The following five stocks possess a number of these qualities. Dr. Carr's proprietary analysis suggests that they should show strong outperformance in the year (and years) ahead. We like all of them as long-term investments. Of course, we will need the broader market to cooperate. A down market cycle will undermine the bullish thesis on even the best of stocks. But given the market strength we’ve seen so far in 2015, we have every reason to expect a decent performance from 2016.
Celgene is one of the world’s leading biotech stocks. It is one of only 16 biotech companies that actually earns a profit. Shares trade at reasonable valuations and the company has a ton of cash on hand.
Celgene has been an institutional favorite for three years now, thanks to Revlimid, Celgene’s blockbuster treatment for multiple myeloma. Sales were up 16% in 2014 and 17% so far in 2015, including a 26% jump here in the U.S. Even better news: Celegene is testing multiple avenues for label expansion for Revlimid and so far, things look pretty good.

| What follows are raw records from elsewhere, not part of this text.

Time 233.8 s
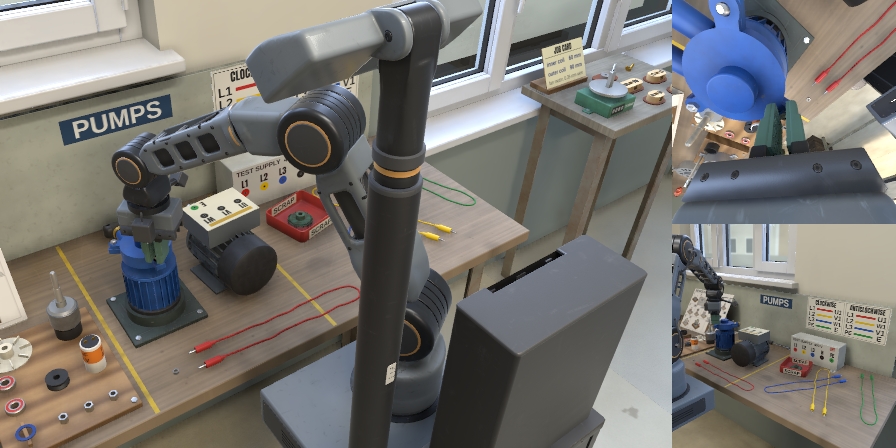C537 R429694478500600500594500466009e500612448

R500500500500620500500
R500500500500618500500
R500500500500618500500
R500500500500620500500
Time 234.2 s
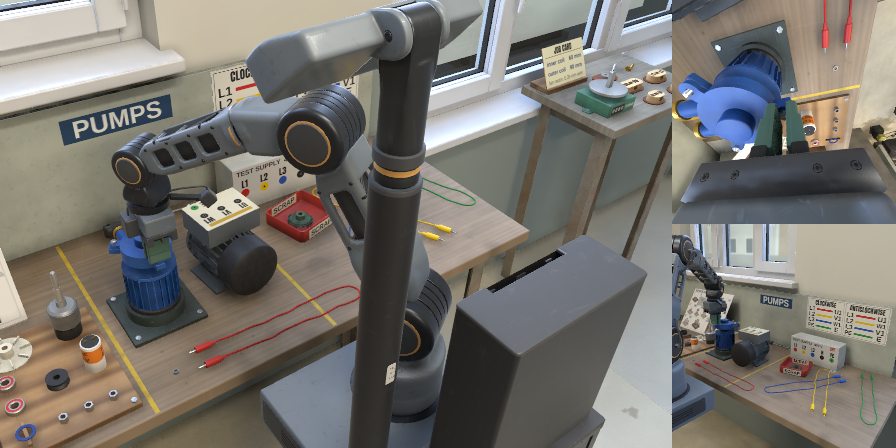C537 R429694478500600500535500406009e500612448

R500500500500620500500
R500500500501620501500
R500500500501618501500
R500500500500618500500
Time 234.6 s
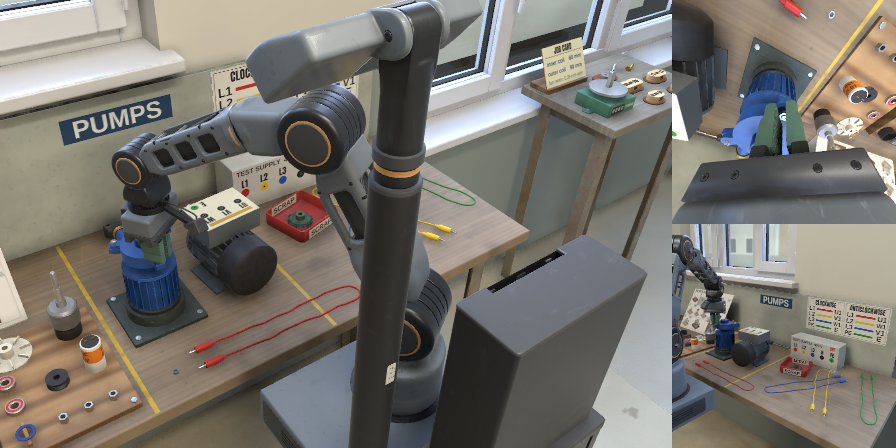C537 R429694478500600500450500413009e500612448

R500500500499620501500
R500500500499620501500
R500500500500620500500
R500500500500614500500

Celgene has a number of other drugs that are doing well, such as its recently launched Otezla for plaque psoriasis, and Abraxane for certain breast and lung cancers, as well as a few other drugs in Phase II trials. Earlier this year, Celgene paid $7.2 billion to buy Receptos, largely to get its hands on Ozanimod, a treatment for multiple sclerosis and colitis which is in late-stage trials and looks very promising. Celgene also sees Ozanimod as a treatment for Crohn’s disease, making the drug a potential mega-blockbuster. Ozanimod is expected to market in 2017 for MS, and 2018 for colitis, which should keep a steady bid under CELG shares in 2016.
As the chart below shows, shares of CELG were relatively flat in 2015, with quite a bit of volatility around the Receptos purchase. $140 is the all-time high for CELG and that looks set to break soon given the current uptrend.